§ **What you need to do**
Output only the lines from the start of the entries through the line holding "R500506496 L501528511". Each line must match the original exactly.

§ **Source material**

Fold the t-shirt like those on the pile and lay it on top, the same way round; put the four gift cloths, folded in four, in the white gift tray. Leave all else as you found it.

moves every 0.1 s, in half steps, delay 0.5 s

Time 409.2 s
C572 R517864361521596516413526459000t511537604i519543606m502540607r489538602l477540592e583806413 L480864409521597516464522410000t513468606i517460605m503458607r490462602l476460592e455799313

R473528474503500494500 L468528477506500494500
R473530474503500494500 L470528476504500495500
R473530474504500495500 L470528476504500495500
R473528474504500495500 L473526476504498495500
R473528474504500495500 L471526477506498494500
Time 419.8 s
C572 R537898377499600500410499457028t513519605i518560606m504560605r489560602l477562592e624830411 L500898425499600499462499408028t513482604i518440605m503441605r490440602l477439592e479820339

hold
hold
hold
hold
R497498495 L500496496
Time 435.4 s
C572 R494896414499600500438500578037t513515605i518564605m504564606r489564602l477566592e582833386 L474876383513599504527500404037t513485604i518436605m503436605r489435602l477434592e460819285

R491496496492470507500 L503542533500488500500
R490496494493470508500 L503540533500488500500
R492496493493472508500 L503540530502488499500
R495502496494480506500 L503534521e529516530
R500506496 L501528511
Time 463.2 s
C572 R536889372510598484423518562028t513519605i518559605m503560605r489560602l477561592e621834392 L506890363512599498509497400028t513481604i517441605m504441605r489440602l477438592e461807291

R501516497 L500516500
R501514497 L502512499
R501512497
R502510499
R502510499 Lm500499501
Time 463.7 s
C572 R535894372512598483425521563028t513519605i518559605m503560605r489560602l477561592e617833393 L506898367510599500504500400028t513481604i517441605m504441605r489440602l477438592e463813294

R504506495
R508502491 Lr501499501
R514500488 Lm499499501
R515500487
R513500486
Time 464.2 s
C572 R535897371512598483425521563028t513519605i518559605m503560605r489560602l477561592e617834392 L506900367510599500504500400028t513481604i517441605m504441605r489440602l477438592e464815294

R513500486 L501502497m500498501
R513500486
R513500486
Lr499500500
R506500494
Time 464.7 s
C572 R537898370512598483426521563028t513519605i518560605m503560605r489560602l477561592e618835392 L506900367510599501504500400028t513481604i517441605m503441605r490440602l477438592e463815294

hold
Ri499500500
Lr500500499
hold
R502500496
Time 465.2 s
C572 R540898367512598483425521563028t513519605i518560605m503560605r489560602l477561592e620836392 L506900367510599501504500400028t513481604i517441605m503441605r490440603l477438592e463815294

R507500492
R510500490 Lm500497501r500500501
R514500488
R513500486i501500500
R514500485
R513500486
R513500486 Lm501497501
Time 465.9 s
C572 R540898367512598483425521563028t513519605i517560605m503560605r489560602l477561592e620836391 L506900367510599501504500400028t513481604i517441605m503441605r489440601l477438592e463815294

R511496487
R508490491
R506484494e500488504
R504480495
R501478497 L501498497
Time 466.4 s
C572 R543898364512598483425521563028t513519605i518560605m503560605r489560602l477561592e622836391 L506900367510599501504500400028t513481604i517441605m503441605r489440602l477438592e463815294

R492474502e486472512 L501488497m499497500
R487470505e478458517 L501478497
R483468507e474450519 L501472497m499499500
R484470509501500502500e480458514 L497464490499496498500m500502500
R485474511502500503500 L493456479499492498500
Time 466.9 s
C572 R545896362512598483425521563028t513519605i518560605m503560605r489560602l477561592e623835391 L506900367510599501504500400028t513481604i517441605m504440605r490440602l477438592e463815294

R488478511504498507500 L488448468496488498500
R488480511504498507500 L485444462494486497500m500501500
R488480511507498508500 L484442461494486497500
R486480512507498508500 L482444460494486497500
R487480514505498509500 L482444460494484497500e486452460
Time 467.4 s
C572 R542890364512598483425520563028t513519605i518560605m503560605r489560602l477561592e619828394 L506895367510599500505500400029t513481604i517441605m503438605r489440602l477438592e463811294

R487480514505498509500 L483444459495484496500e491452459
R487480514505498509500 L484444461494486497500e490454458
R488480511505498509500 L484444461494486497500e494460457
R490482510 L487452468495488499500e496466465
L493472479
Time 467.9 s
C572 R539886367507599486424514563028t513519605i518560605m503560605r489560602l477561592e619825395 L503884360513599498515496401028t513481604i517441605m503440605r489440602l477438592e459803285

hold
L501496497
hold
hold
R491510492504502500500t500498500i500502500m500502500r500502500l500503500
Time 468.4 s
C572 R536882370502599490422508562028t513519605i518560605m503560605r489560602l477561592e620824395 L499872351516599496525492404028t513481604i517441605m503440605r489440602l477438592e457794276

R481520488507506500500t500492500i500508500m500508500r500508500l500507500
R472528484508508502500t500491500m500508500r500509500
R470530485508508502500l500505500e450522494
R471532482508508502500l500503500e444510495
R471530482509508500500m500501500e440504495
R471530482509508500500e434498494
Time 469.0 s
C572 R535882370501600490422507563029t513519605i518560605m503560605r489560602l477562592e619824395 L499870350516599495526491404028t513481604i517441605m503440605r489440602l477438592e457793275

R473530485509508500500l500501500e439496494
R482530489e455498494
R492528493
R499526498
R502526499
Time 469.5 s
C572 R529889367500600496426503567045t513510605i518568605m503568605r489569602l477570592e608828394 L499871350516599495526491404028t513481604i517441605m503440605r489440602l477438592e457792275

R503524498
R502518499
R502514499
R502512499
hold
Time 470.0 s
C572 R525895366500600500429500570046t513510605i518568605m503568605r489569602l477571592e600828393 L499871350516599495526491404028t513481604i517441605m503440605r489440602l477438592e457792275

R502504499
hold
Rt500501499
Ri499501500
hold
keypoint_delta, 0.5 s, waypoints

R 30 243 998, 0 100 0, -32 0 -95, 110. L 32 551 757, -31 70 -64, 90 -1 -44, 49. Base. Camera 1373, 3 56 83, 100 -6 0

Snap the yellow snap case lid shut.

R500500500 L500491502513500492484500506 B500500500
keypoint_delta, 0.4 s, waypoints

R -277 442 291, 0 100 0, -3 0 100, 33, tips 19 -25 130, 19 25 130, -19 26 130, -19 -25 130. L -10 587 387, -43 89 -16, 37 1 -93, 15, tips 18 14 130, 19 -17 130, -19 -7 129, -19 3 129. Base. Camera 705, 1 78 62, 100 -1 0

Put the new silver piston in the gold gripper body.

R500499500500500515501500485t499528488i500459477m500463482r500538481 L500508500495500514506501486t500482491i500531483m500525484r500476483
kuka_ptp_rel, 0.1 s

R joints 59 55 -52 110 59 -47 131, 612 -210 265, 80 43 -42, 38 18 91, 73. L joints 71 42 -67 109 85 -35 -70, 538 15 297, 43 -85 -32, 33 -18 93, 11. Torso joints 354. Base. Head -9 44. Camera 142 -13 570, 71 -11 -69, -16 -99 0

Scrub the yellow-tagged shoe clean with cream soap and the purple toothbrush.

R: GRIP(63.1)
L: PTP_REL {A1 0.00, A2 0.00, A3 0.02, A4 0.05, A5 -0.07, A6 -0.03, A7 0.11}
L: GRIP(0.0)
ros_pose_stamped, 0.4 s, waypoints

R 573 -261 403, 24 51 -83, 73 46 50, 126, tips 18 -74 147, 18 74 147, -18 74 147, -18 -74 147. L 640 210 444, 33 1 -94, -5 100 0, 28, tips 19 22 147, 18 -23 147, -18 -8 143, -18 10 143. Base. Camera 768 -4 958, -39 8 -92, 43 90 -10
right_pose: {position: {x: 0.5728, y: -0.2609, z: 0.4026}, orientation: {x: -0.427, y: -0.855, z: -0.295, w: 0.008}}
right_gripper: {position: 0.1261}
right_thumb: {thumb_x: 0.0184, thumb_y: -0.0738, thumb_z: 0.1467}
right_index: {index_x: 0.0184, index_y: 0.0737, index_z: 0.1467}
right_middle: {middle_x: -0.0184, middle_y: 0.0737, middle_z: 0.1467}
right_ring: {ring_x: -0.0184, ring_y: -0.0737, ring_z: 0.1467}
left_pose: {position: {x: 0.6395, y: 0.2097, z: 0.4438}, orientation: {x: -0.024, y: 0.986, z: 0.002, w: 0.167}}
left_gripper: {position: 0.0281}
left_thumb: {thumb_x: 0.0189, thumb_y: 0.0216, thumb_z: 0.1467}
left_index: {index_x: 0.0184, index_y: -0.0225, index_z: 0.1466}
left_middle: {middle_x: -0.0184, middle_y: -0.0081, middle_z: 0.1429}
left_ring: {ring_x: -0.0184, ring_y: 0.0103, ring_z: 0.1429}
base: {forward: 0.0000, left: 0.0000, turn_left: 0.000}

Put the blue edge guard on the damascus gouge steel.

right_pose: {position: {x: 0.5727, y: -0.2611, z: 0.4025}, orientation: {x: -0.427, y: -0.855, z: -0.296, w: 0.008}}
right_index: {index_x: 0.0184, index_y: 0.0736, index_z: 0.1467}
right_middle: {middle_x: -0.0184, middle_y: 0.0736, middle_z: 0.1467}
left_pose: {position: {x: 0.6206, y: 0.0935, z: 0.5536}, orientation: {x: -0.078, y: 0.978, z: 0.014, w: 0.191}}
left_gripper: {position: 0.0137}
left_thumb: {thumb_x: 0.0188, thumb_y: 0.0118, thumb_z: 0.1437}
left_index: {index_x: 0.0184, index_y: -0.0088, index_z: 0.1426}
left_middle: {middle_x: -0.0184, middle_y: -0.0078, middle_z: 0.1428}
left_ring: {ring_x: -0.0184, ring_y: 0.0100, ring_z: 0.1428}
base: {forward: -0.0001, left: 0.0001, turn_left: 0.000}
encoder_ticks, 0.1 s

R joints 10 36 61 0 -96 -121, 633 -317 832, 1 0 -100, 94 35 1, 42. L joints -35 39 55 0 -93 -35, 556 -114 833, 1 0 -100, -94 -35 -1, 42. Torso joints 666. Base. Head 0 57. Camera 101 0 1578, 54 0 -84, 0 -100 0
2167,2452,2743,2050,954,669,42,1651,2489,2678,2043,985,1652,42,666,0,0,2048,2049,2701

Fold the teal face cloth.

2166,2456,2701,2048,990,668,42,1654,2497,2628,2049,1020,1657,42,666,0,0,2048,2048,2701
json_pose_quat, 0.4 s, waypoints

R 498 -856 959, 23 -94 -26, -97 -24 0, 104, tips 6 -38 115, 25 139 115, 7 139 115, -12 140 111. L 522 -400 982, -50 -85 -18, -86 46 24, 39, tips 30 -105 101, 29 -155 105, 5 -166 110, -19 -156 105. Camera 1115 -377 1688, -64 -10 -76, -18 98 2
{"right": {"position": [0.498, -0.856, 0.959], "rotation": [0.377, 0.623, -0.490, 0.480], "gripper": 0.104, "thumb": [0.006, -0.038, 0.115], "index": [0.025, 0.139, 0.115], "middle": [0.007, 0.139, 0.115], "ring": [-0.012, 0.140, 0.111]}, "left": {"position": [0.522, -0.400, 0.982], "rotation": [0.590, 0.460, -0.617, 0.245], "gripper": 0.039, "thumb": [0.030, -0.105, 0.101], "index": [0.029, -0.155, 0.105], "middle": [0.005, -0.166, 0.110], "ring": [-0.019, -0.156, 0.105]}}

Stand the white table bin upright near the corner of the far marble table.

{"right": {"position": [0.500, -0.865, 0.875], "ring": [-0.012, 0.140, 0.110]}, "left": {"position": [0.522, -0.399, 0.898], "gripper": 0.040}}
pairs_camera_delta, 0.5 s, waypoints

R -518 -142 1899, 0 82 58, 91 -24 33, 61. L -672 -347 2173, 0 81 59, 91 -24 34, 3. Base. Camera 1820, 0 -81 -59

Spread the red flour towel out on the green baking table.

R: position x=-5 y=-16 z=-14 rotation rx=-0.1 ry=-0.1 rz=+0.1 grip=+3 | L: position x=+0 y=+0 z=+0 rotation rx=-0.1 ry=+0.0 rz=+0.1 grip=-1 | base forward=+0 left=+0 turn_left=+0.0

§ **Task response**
Fold the t-shirt like those on the pile and lay it on top, the same way round; put the four gift cloths, folded in four, in the white gift tray. Leave all else as you found it.

moves every 0.1 s, in half steps, delay 0.5 s

Time 409.2 s
C572 R517864361521596516413526459000t511537604i519543606m502540607r489538602l477540592e583806413 L480864409521597516464522410000t513468606i517460605m503458607r490462602l476460592e455799313

R473528474503500494500 L468528477506500494500
R473530474503500494500 L470528476504500495500
R473530474504500495500 L470528476504500495500
R473528474504500495500 L473526476504498495500
R473528474504500495500 L471526477506498494500
Time 419.8 s
C572 R537898377499600500410499457028t513519605i518560606m504560605r489560602l477562592e624830411 L500898425499600499462499408028t513482604i518440605m503441605r490440602l477439592e479820339

hold
hold
hold
hold
R497498495 L500496496
Time 435.4 s
C572 R494896414499600500438500578037t513515605i518564605m504564606r489564602l477566592e582833386 L474876383513599504527500404037t513485604i518436605m503436605r489435602l477434592e460819285

R491496496492470507500 L503542533500488500500
R490496494493470508500 L503540533500488500500
R492496493493472508500 L503540530502488499500
R495502496494480506500 L503534521e529516530
R500506496 L501528511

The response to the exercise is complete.